Он удовлетворенно кивнул.

— Да, я слышал, как Ларри говорил: возможно есть шанс, что он и Том Лэнгли займутся этим вместе. Это ведь решено?

— Нет, не решено. Нужно много денег на постройку корабля, мистер Джексон.

— А старый Лэнгли не хочет, чтобы что-нибудь выходило у него из-под контроля, — он пожал плечами. — Зачем ему это нужно? Я тоже не хотел бы потерять Адама Лэнгли. Думаю, Тому придется приложить немало усилий, чтобы убедить отца дать ему большой заем. Джон Лэнгли не приветствует независимость…

Потом он, нахмурясь, посмотрел на меня.

— Но, моя дорогая леди, я забываю, с кем говорю. Уж о Джоне Лэнгле вы мало чего не знаете, то есть о том, как он держится за деньги.

Я торопливо схватила бокал с вином, не желая обсуждать свои дела в универмаге Лэнгли. Мне не хотелось слышать, что я не такая, как любая из сидящих за этим столом женщин. Но Вильям Джексон говорил со мной так, словно я была мужчиной. Меня беспокоило то, что, как я ни старалась прятаться в делах за Беном Сэмпсоном и Джоном Лэнгли, в Мельбурне все равно знали, кто управляет делами за серыми шелковыми шторами.

— Я знаю о делах Джона Лэнгли не больше других, — сказала я, хотя отпираться было бессмысленно, и мы оба это знали.

Он покачал головой, мои слова его позабавили.

— И вот я говорю Сэму: «Знаешь, Сэм, глядя на эту маленькую женщину, нипочем не скажешь, что у нее такая умная голова на плечах.» Когда считаешь женщин неспособными считать больше двух длин платьев… да, просто удивительно!

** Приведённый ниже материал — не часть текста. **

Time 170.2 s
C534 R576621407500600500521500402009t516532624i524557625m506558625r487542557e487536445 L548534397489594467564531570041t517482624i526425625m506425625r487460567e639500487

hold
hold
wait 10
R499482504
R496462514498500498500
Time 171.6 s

Он хотел сделать мне комплимент, но сам не верил тому, что говорил. Ни один мужчина не чувствует себя уверенно в присутствии женщины, которая разбирается в бизнесе. Он не завидовал Адаму, что тому приходится возвращаться к женщине, одетой в шуршащие черные шелковые платья, у которой вместо любовных романов — гроссбухи, которая отдает свою любовь детям Розы Лэнгли. Вильям Джексон не замечал ни шелка цвета абрикоса, ни широких колышущихся юбок. Он видел только Эмму Лэнгли, знающую Джона Лэнгли и его бизнес лучше любого другого сидящего за этим столом, и он не завидовал Адаму.

Я вертела в руках бокал, пристыженная и униженная тем, что я не Юнис, не Маргарет или Кэйт, и я была рада, когда он отвернулся, чтобы поговорить с миссис Курран, и предоставил меня сидящему слева Кону, чье общество было мне более привычно. Это был тот Кон, которого я когда-то, в ту первую ночь на Эрике, раздела и уложила в постель. Но он должен был показать, что уже взрослый и знает, как сказать учтивый комплимент, хотя его глаза все еще были прикованы к Маргарет.

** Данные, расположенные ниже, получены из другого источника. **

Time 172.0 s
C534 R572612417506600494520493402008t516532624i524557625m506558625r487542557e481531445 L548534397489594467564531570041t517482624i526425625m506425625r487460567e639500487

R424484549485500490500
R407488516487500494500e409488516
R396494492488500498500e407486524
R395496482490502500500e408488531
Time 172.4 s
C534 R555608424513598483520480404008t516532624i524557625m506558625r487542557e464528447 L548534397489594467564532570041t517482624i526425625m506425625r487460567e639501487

— Эмми, вы такая красивая, что если бы раньше не дал бы слово Маргарет, то, кажется, убежал бы с вами…


Ужин уже подходил к концу. Ларри поднялся с бокалом в руке, чтобы предложить тост в честь Маргарет и Кона, когда мы услышали шум подъехавшего экипажа и чьи-то голоса. Кто-то смеялся — это был глухой смех мужчины, и этот смех перекрывал звонкий голос Розы.